SEMARANG, KOMPAS.TV - Kawasan Pecinan di Kota Semarang kerap disebut kawasan seribu kelenteng. Orang-orang Tionghoa yang bermukim di Kota Semarang diperkirakan sudah ada pada abad ke-15 masehi.
Karena lokasi Kota Semarang yang dekat dengan laut, dan perairannya yang tenang, membuat Kota Semarang menjadi pusat perdagangan yang pesat kala itu. Tidak sedikit saudagar Tiongkok yang memutuskan untuk menetap di Kota Semarang. Bersamaan dengan itu terjadilah percampuran perkawinan dan kebudayaan. Perkembangan kebudayaan ini turut membuat rumah-rumah ibadah seperti kelenteng berkembang pesat.

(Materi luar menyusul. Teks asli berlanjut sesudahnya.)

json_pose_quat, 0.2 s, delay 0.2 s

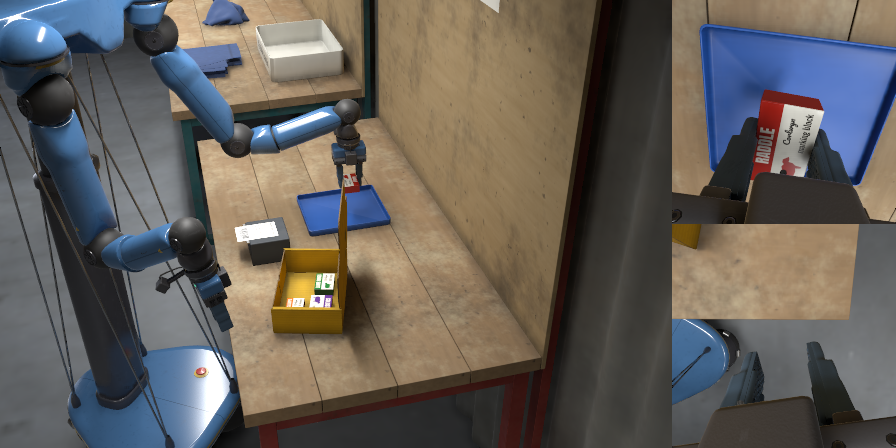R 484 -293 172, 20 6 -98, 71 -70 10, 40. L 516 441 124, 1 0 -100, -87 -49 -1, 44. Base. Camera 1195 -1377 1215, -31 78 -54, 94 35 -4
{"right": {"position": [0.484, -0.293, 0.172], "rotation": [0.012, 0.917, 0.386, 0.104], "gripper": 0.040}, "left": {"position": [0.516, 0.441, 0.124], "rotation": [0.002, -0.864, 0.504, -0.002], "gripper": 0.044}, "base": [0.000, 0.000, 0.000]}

Maka jika anda berkunjung di kawasan Pecinan atau Kampung Cina Kota Semarang, maka anda akan menemui beragam kelenteng yang berdiri di setiap pertigaan atau dekat aliran sungai. Pemilihan letak membangun kelenteng pun tak sembarangan, sebab ada perhitungan fengshui yang harus dipatuhi.
Kelenteng yang berdiri di pertigaan tusuk sate dipercaya menghalau sial, sedangkan kelenteng yang berdiri dekat aliran sungai dipercaya mendatangkan banyak rezeki.
"Menghitung pintunya, dibilang pintu seribu kelenteng karena memang sangat banyak, ada kecil-kecil yang bahkan sampai sekarang ketika saya ngumpulin nama-namanya dan detailnya itu masih belum selesai. Ada beberapa yang sudah tidak ada, karena termakan zaman, tapi satu sisi juga tumbuh, terutama sejak Gusdur mengeluarkan peraturan presiden tentang kebebasan beribadah khusus orang-orang Tionghoa," tutur Asrida Ulinuha, pemerhati budaya Tionghoa.
Fungsi kelenteng tak hanya sebagai rumah ibadah saja, melainkan juga sebagai tempat untuk reuni atau perkumpulan sesama orang Tionghoa yang memiliki garis keturnan atau marga yang sama.